そして青森県弘前市の県立高校2年生、17歳で、日本チェルノブイリ連帯基金
のツアーで、ウクライナのチェルノブイリ原発を訪問。「チェルノブイリの4号
機の目の前まで行きました。不気味だった。放射能のことがよく分からなかった
けど、風向きが変わる度に電光掲示板の線量計数値が変わるのを見ました」と現
場の恐ろしさを静かに語る。
「原発を決めるのは政治。政治が変わらなければこうしたチェルノブイリの悲劇
は食い止められない」―。と17歳ながらにそう直感し、モスクワ大学で国際政
治学を勉強する決意を固める。在学中はロシア語での猛勉強の日々が続き、国家
資格である国際関係専門士を修める。
 チェチェン難民との関わりから少し、初心の原発政策などの計画からは脱線し
てしまったようだが、2011年3月11日の東日本大震災・福島第一原発爆発
事故が彼女を宿命へと戻す。
 
 原発事故当初、放射能の拡散が懸念される中、5月のゴールデンウィークで、
原発圏内7k〜35kの福島市南相馬市に向かい、チェチェン料理などの「炊き
出し」を避難民に振る舞う。それを突破口として、福島に限らず、北は岩手県岩
泉市、南は埼玉県加須市など隅なく仮設住宅にボランティアで回っている。東北
を訪問した数知れず、これまで軽く50回は超えている。

被災地炊き出し活動戦歴


そんな彼女の人情味に惚れてか、米雑誌『タイムズ』で「最も影響を与えた世界
の100人の男」に選ばれた南相馬市長・桜井勝延氏も菊池の被災地支援に熱い
エールを送る一人だ。
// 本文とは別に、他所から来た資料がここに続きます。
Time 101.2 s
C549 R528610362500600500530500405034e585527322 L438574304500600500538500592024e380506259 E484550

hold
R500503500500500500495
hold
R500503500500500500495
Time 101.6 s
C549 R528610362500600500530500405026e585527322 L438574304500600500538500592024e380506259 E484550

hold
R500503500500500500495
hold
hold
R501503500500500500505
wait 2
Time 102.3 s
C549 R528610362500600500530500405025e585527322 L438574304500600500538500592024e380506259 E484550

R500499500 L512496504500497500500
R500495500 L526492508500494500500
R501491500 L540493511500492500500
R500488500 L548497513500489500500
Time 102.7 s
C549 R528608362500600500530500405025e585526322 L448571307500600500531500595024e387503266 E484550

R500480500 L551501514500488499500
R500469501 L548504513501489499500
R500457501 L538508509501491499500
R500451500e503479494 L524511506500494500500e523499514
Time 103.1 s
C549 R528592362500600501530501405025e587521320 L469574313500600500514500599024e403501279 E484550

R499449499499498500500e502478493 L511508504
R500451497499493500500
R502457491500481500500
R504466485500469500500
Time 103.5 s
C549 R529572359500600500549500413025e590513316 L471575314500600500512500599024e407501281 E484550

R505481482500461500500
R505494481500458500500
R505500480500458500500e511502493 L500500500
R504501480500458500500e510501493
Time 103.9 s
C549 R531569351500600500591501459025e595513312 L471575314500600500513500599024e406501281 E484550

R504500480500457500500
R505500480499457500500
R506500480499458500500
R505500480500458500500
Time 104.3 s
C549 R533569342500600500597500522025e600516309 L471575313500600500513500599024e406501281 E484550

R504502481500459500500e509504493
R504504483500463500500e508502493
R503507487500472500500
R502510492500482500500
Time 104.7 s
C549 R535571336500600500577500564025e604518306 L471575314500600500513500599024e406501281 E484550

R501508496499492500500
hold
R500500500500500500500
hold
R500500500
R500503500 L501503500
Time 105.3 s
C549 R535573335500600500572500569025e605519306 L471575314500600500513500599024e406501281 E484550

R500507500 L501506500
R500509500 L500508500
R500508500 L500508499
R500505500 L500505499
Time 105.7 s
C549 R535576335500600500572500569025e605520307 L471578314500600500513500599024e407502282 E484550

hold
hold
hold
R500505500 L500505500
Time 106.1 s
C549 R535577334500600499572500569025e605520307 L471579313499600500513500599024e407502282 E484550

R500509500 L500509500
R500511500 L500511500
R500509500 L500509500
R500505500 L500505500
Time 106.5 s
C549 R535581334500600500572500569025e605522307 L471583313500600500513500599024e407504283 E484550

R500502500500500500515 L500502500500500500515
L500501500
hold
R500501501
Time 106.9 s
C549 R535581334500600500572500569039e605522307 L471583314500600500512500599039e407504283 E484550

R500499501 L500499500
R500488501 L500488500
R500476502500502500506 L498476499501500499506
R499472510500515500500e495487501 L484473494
桜井・南相馬市長も旧ソ連への遊学体験があり、菊池とは
ロシア語仲間だ。市長が地元住民と一緒に、原発震災のただ中、12年間以上
闘っている産廃裁判に対しても彼女は応援している。

東北の中でも、南相馬市との関わりは深い。今年5月には一時、本格的な地元支
援を目的として、同市内に住居を構えた。同月(5月)には、キルギス共和国の
マラソン大会に、7月にはモンゴルのマラソン大会に南相馬市民らを送り出した。

震災ただ中も、東北や福島だけでなく、国際社会との絆も深め、昨年10月に
は、外務省派遣のOSCE国際監視団要員として、キルギス共和国大統領選に参
加。約1週間、開票などの様子を監視した。来年1月には、ウクライナ共和国の
研修生として、働く予定。「インターンでは、これまでのチェルノブイリの対策
調査が目的ですが、是非、私が見て来た福島の政策と対比させたい」と抱負を語る。
 
「未来の党」を応援しようと思ったのも、こうした原発政策への長年の想いがあ
るからだ。原発への想いがあってか、彼女のウグイス嬢としての評価は周囲から
そこそこに高い。「声の性質がいいね。初めてということもあるからプロと比較
するとちょっとまだかなと思うけど、原発への想いがあるから、心に届く響きが
あるね」と仲間のスタッフの男性(秦貴志さん)は話す。

「脱原発だけでなく、未来の党では女性支援、子育て支援も充実させてほしい!
子どもの数も少なくなっているし、次の世代をどんな風に作って行くかが課題だ
と思います」と目を細める。根は「みちのく・東北」のシャイ・ガールだ。